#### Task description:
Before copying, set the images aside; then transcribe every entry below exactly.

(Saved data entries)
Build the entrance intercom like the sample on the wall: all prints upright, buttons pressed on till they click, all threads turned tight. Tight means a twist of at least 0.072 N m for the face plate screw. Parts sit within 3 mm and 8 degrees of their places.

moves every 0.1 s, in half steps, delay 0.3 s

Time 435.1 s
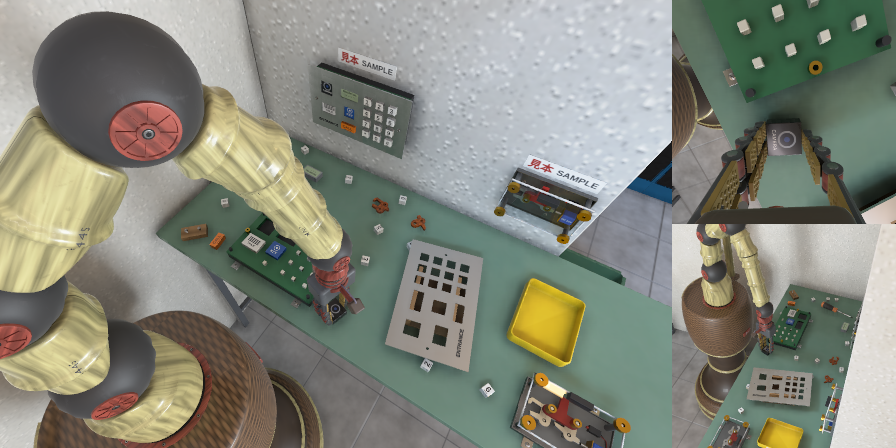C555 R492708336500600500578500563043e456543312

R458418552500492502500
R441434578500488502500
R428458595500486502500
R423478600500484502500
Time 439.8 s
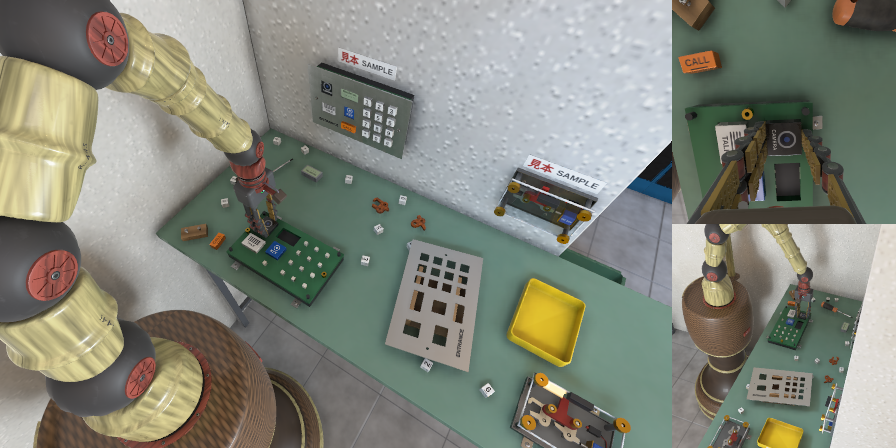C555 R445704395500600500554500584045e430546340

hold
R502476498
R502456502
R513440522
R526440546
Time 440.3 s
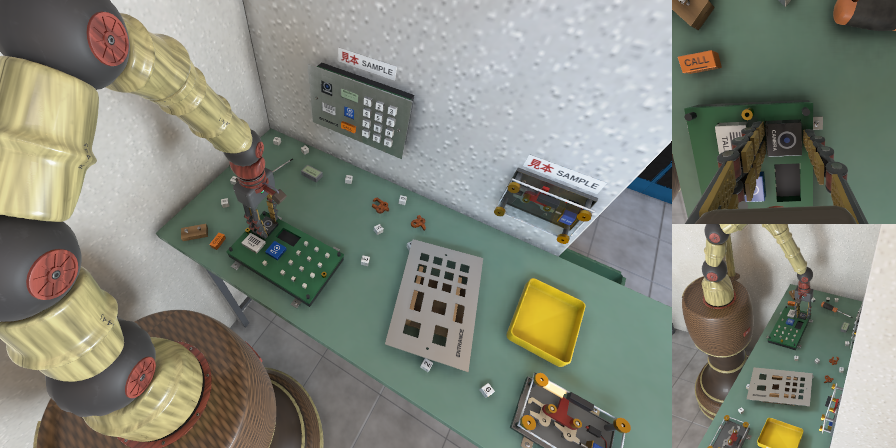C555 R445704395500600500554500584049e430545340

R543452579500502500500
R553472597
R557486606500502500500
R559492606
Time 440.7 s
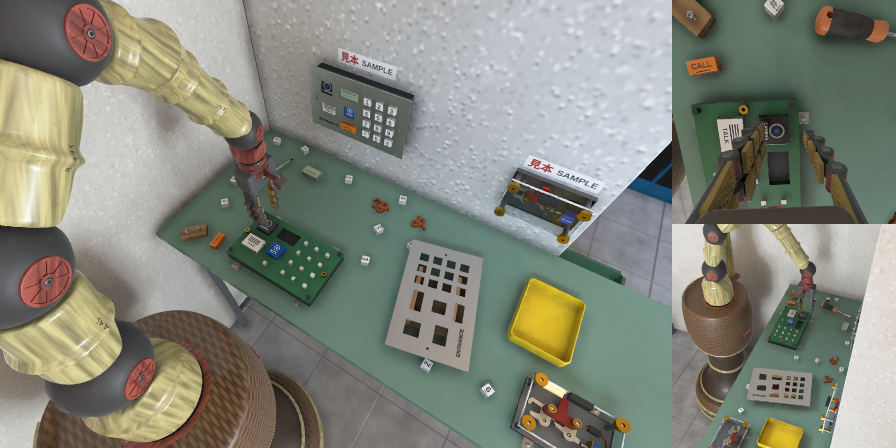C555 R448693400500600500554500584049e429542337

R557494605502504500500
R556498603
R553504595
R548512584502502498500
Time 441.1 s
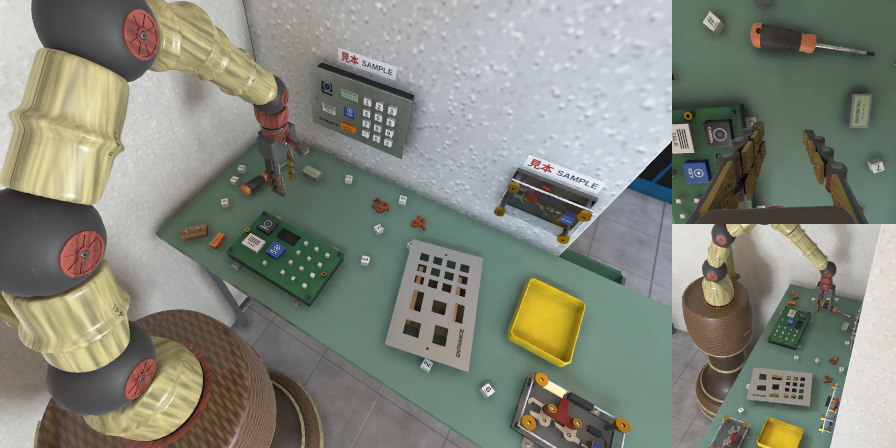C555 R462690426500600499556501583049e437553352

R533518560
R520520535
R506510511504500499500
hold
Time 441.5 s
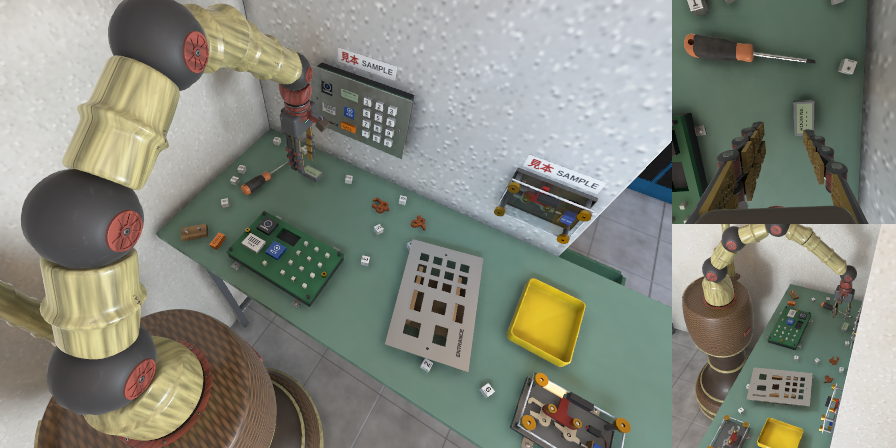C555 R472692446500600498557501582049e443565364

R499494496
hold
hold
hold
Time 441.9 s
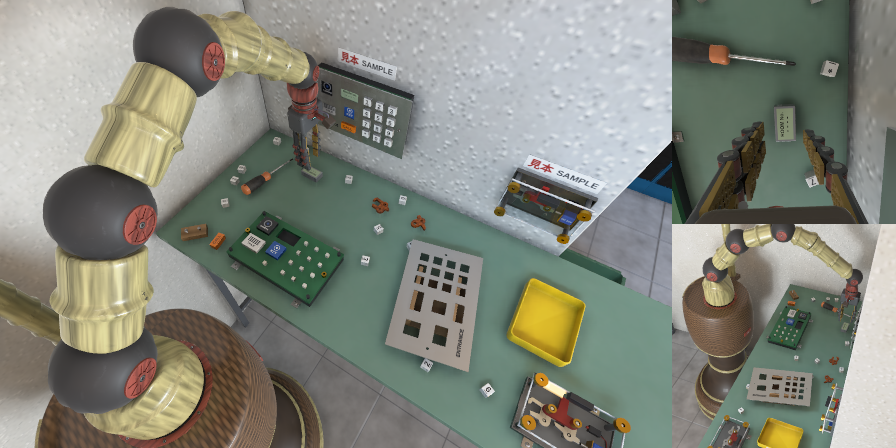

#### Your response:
Build the entrance intercom like the sample on the wall: all prints upright, buttons pressed on till they click, all threads turned tight. Tight means a twist of at least 0.072 N m for the face plate screw. Parts sit within 3 mm and 8 degrees of their places.

moves every 0.1 s, in half steps, delay 0.3 s

Time 435.1 s
C555 R492708336500600500578500563043e456543312

R458418552500492502500
R441434578500488502500
R428458595500486502500
R423478600500484502500
Time 439.8 s
C555 R445704395500600500554500584045e430546340

hold
R502476498
R502456502
R513440522
R526440546
Time 440.3 s
C555 R445704395500600500554500584049e430545340

R543452579500502500500
R553472597
R557486606500502500500
R559492606
Time 440.7 s
C555 R448693400500600500554500584049e429542337

R557494605502504500500
R556498603
R553504595
R548512584502502498500
Time 441.1 s
C555 R462690426500600499556501583049e437553352

R533518560
R520520535
R506510511504500499500
hold
Time 441.5 s
C555 R472692446500600498557501582049e443565364

R499494496
hold
hold
hold
Time 441.9 s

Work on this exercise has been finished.